Step 2: If you wish to add a fitted trend, right-click on the data series on the line chart and choose Add Trendline.  By default, it will show up as a linear trend.
Step 3: To customize your graph, click on it.  The Chart Tools ribbon will become active.  To edit the Design, choose that ribbon. To edit the Layout, either choose that ribbon or right-click on the feature (Title, Axis Titles, Gridlines) you wish to edit.

Log Scales -   On the arithmetic scale, distances on the Y-Axis (vertical) are proportional to the magnitude of the variable being displayed.  On a logarithmic scale, however, equal distances represent equal ratios. (Which is why it’s also called a "ratio scale".)   The downside is that this can be misleading to uninformed individuals.
When to Use Log Scales - For time series data that might be expected to grow at a compounded rate. (GDP, national debt, future income)
 
Tips for Effective Line Charts -
 
  1. Line charts are for time series data. Never for cross-sectional data.
  2. The numerical values are on the Y-axis (vertical) while the time units are shown on the X-axis (horizontal), reading left-to-right as time progresses. Business audiences expect  this rule to be followed.
  1. Except for log scales, use a zero origin on the Y-axis (vertical) unless more detail is needed.  The zero-origin rule is mandatory in corporate annual reports or an investor stock prospectus.
  1. To avoid graph clutter, numerical labels are generally omitted. Use the gridlines to help a reader read data values.
  2. Data markers (triangles, squares, circles) are helpful and should be used when there are few data values. However, when there are too many data values, markers may make the chart look cluttered and obscure the legibility.
  3. If the lines on the graph are too thick, the reader can't ascertain graph values.

 
3.6 Bar Charts - Probably the most common type of data display used in business. Each bar represents an attribute or category. The length of each bar represents a frequency or value for that category. Unlike the histogram, each bar is separated by a slight gap to improve legibility. (Excel allows control of gap width.)
 
Vertical bar charts are often called "column charts" and are most commonly used. Horizontal bar charts are used when the axis labels are long or there are many categories.

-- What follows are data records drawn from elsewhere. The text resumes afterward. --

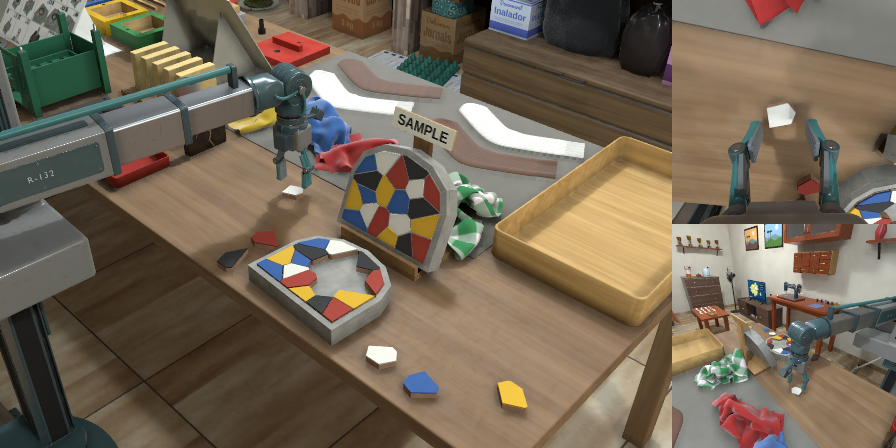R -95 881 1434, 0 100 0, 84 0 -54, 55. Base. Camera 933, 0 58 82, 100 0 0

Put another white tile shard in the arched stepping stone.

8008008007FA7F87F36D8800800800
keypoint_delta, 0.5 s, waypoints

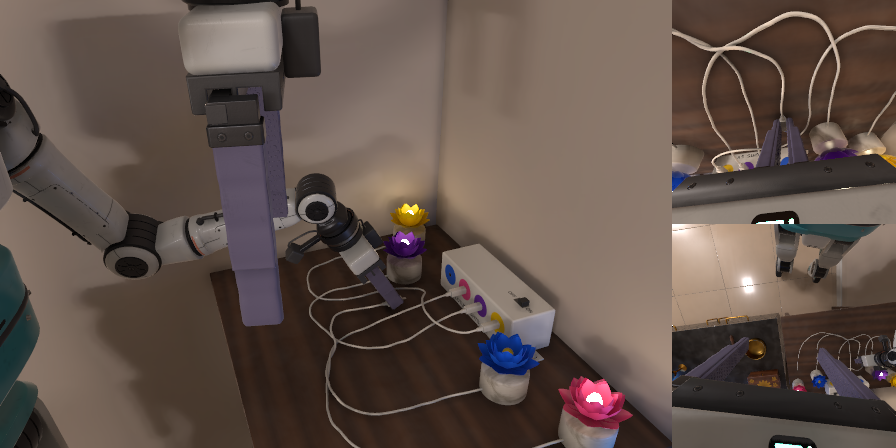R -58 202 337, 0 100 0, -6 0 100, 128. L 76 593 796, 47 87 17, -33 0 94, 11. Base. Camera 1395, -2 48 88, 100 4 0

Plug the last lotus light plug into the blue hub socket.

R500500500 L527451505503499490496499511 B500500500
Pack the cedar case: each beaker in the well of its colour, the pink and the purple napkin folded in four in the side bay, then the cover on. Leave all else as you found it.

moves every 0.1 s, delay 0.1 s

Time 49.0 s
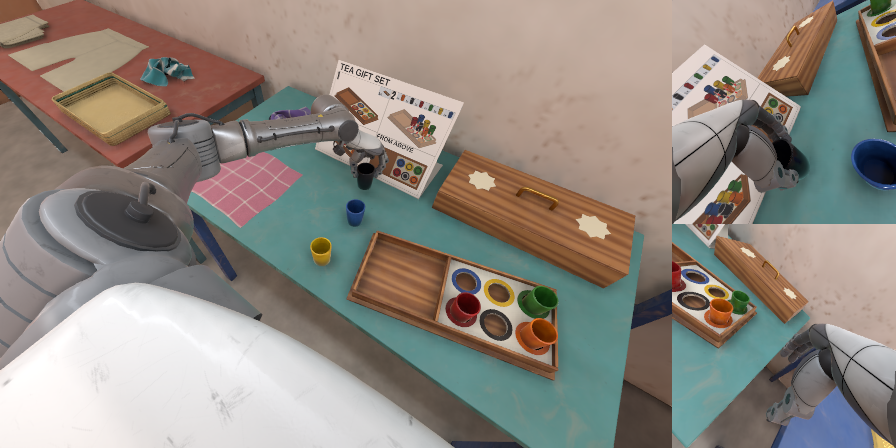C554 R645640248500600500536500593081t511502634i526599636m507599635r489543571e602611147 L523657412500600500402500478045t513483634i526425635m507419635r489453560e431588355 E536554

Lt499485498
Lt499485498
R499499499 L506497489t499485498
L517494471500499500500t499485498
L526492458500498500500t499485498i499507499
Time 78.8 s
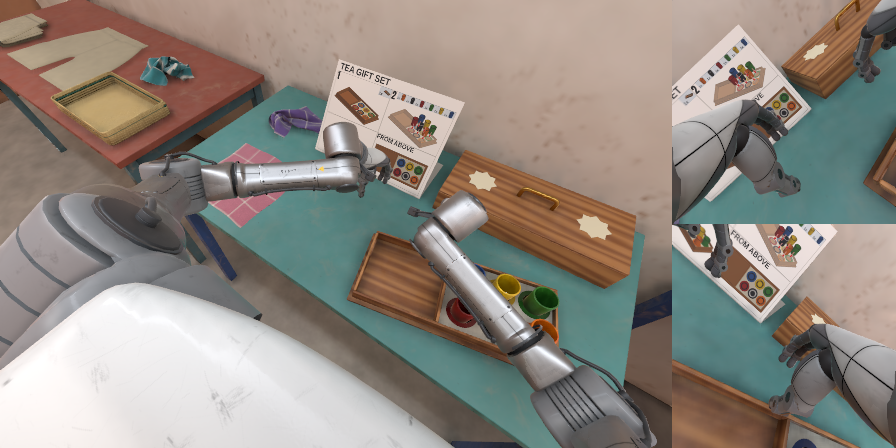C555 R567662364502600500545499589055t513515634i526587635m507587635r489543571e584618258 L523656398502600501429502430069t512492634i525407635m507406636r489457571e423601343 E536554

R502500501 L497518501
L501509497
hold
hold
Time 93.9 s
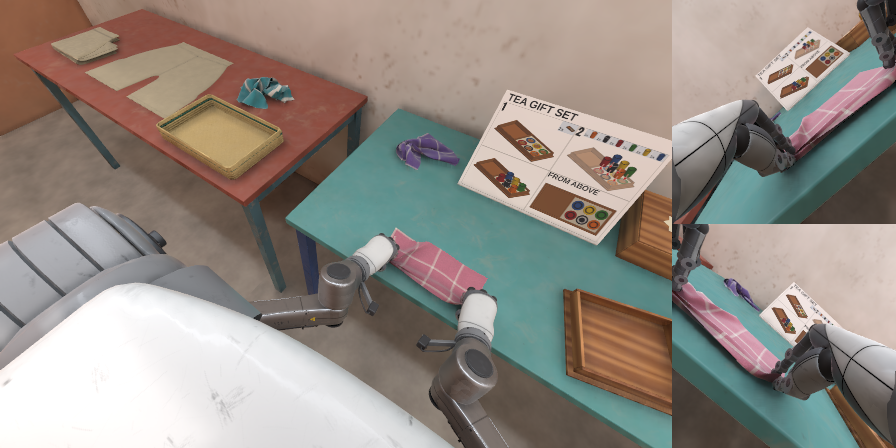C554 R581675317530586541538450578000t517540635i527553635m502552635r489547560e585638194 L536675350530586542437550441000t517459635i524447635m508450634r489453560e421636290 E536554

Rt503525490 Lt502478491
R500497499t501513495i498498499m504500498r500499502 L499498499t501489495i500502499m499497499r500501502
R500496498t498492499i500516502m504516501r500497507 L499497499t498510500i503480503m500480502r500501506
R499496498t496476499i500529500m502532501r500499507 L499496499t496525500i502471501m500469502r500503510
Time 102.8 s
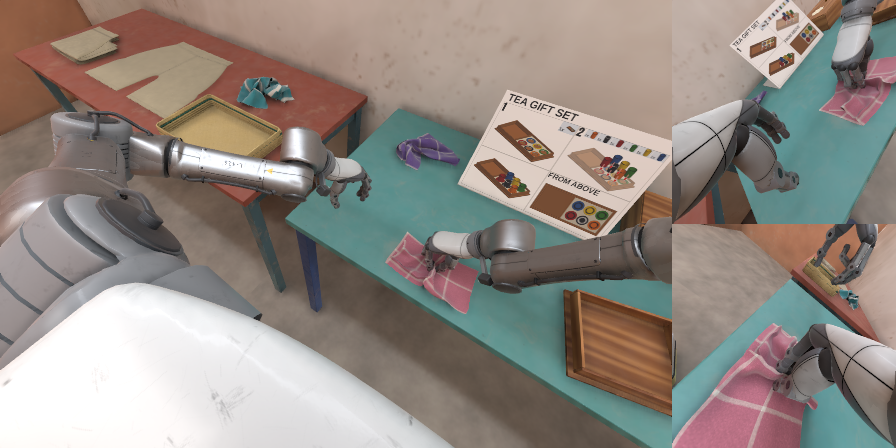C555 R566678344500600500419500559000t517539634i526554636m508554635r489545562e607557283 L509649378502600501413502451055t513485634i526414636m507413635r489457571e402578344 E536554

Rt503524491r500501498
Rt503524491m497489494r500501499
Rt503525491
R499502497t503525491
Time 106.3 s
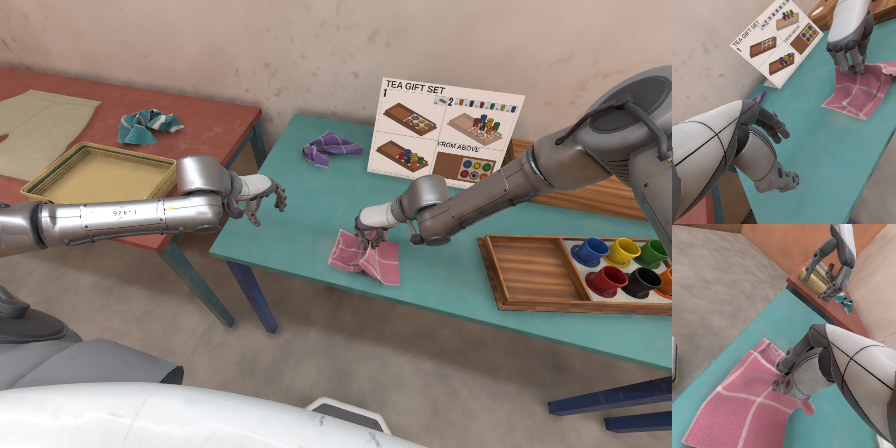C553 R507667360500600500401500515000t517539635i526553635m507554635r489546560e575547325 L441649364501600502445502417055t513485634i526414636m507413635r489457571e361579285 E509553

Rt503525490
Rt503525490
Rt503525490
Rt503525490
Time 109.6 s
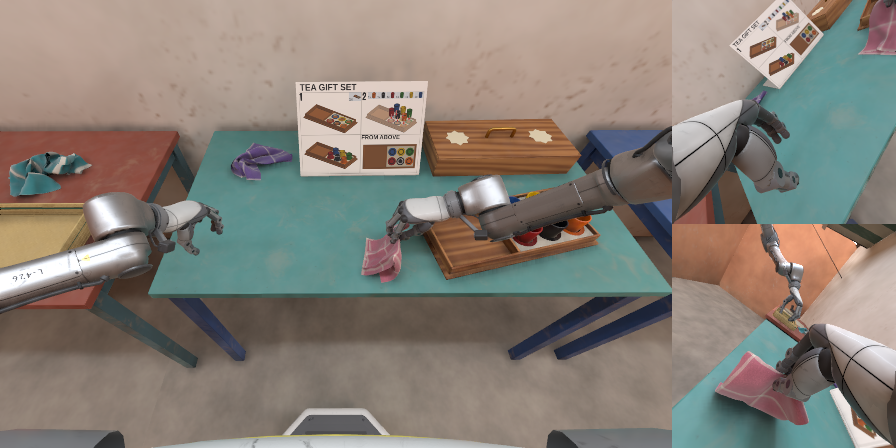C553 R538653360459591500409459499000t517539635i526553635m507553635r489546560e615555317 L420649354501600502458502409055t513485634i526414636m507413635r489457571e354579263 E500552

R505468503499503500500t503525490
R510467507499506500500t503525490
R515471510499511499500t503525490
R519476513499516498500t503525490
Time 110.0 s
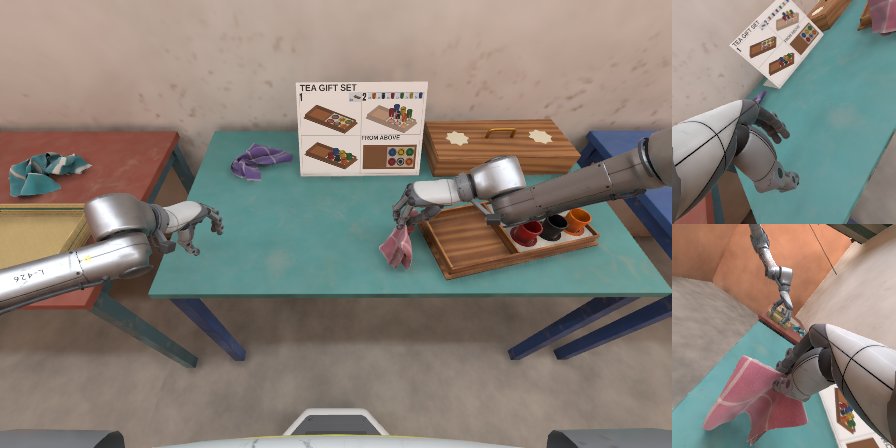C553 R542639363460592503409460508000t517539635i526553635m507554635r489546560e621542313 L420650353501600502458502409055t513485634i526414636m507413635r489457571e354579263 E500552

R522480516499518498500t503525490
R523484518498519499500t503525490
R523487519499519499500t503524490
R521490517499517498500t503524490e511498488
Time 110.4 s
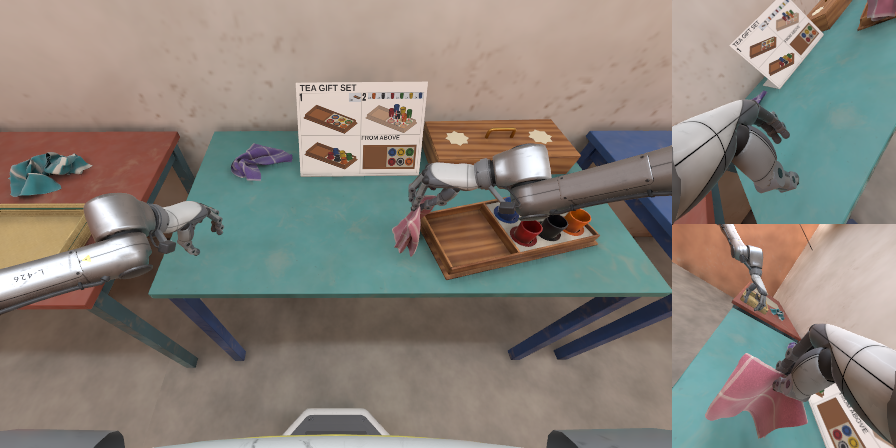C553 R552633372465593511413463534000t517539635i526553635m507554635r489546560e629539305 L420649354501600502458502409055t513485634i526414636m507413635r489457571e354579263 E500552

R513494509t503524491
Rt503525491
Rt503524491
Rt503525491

3-D and Novelty Bar Charts
3-D column charts can be visually appealing, but they confuse in terms of bar height.  (Read from the back of the bar or the front?)  Novelty charts, such as the Pyramid Chart are often used for general readership like in USA Today, but they're avoided in business because they distort the bar height.
 
Pareto Charts - A special type of column chart that displays categorical data in descending order of frequency, so that the most common categories will appear first (left hand side of the chart).  Typically, the first few categories will account for the majority of observations. (The "80/20 Rule").  
 
Commonly used in quality management to display the frequency of defects or errors of different types.  Figure 3.21 (p. 83) shows that out of complaints collected from concession stand customers, the tope three categories (Cold food, Too much time in line, No vegetarian choice) make up 76 percent of the total complaints.   Sorting the categories in descending order helps managers focus on the vital few causes of problems instead of the trivial many. (Because the bulk of observations will occur in a few categories.)
 
Stacked Bar Chart   
The bar height is the sum of several subtotals. Areas can be of different colors to allow for comparison and to show patterns in the subgroups.  Can be most effective for a few groups of data. Use numerical labels if exact data is important.

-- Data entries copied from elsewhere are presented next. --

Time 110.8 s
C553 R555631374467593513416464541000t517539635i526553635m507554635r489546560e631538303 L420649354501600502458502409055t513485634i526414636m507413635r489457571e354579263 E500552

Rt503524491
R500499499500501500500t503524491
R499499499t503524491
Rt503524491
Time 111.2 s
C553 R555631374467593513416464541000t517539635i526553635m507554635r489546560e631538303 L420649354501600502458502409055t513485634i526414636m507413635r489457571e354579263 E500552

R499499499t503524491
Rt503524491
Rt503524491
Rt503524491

Tips for Effective Bar and Column Charts
  1. The numerical value of interest should go on the Y-axis (vertical) while the categories should go on the X-axis (horizontal);
  2. If the quantity displayed is a time series, the category labels (e.g. years) are displayed on the x-axis with time increasing from left to right;
  1. The height or length of each bar should be proportional to the quantity displayed.  The zero origin is a must for annual reports or a stock prospectus. However, nonzero origins may be justified to reveal sufficient detail.;
  1. Put numerical values at the top if each bar except when labels would impair legibility (e.g. lots of bars) or when visual simplicity is needed (e.g for a general audience).


3.7 Scatter Plots
They show n pairs of observations as dots or some other symbol on an X-Y graph.  Such is why scatterplots are best for displaying bivariate data in (x,y) pairings.  They are used to investigate a relationship between two variables. (We would want to know if there is some association between the two and, if so, what kind?)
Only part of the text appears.